Greek Prime Minister George Papandreou dropped a political bombshell Monday evening when he announced that Greek voters would get to say if they are willing to accept the rescue package agreed on by European leaders last week.
At a meeting of his party’s parliamentary group, Mr. Papandreou said there would be a vote of confidence on his government later this week and a referendum on the latest bailout package for Greece. He did not specify when the referendum was to be held or what the exact question put to Greek voters would be.
In Europe’s capitals, the announcement – coming after an EU emergency summit last week agreed on loans worth 130 billion euros ($177 billion) and a 50-percent debt write-off – caused angry reactions from EU politicians and new nervousness at financial markets.
But will Papandreou's government even survive to hold the Greek referendum? Observers in Greece are doubtful.
“I don’t think there will be a referendum,“ says Panagiotis Korliras, professor at the Athens University of Economics and Business. “I rather think the Papandreou government will fall, maybe as early as this week.”
Europe's politicians stunned, 'dismayed'
French President Nicolas Sarkozy is reported to be “dismayed,” according to French newspaper Le Monde. Later today he will discuss the Greek move in a phone call with German Chancellor Angela Merkel. Sweden’s Foreign Minister Carl Bildt said he had a hard time understanding what exactly Greek voters would be asked to vote on.
Finland’s Minister for European Affairs Alexander Stubb warned such a referendum would amount to a vote on Greece’s eurozone membership. And Rainer Brüderle, parliamentary floor leader for the FDP, the junior partner in Germany’s coalition government, told a German radio station that he was "irritated by the news.“
"This sounds to me like someone is trying to wriggle out of what was agreed – a strange thing to do,” said Mr. Brüderle, who was Germany's economy minister for the past two years.
European markets fell after the announcement. The FTSE 100 in London traded 2.5 percent lower, the Dax in Frankfurt fell 5 percent and the Cac-40 in Paris dropped 3.3 percent. Shares of banks like Deutsche Bank and Société Générale suffered, losing up to 10 percent of their value.
Analysts criticized Mr. Papandreou’s decision.
“The entire rescue package for Greece is up in the air again,” said Benjamin Schroeder of Commerzbank.
Folker Hellmeyer, chief analyst with the Bremer Landesbank, called the move “financial suicide.”

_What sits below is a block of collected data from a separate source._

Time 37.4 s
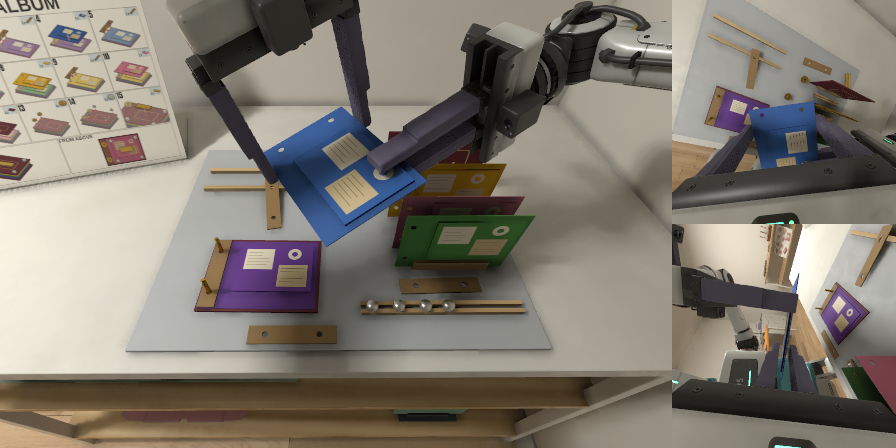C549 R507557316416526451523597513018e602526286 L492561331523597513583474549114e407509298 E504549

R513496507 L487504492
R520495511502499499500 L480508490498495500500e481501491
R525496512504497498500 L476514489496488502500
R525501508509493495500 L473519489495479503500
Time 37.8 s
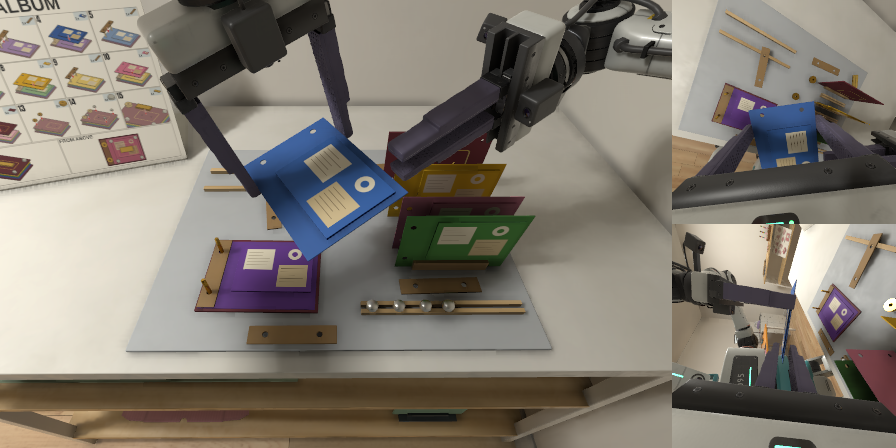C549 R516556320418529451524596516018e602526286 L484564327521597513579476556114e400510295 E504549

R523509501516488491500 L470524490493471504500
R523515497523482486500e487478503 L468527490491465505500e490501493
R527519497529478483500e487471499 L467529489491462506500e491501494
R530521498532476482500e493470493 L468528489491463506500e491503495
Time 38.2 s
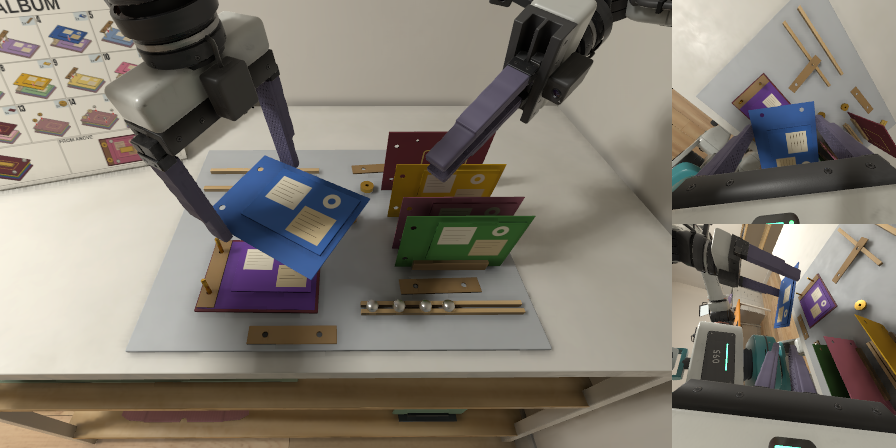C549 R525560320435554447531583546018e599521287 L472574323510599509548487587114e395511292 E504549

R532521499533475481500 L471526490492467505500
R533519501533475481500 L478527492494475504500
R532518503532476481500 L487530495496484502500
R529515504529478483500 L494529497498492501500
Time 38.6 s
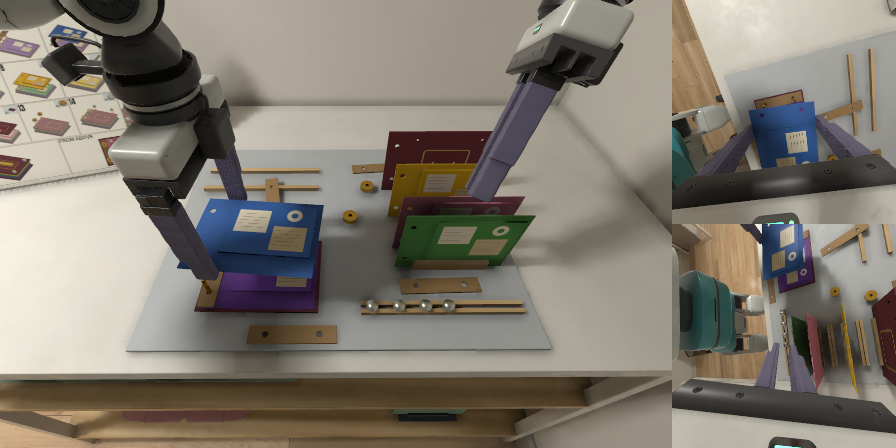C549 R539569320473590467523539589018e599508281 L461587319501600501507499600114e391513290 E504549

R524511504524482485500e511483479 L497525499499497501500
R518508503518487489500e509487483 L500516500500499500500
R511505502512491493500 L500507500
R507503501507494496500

In Greece, Papandreou’s announcement is seen as an attempt to secure political backing for highly unpopular austerity measures – or a dignified exit from office. A poll published over the weekend in the Athens daily To Vima showed that 59 percent of Greeks believe the EU bailout package would have negative consequences for them. Fifty-four percent said they would welcome a referendum on the bailout. But at the same time 73 percent were in favor of Greece remaining a member of the eurozone.
“A Greek No vote would cause EU countries to rethink their commitments to the rescue package. And that in turn would mean that Greece can’t remain in the euro,” Mr. Rocholl says.
But it seems that the Greek PM has run out of options.
“Papandreou lacks the support of the opposition and of the electorate,” says Professor Korliras in Athens. “And he can’t even fully control his majority in parliament. So he is in a cul-de-sac.”
Given the current political climate, the most likely outcome of early elections, demanded by the political opposition, would be a coalition government – and that would be good news for Greece, Korliras believes.
“They would probably try to re-negotiate some parts of the bailout package, but in general they would go ahead with it," he says. "So there’s still hope for Greece within the eurozone.”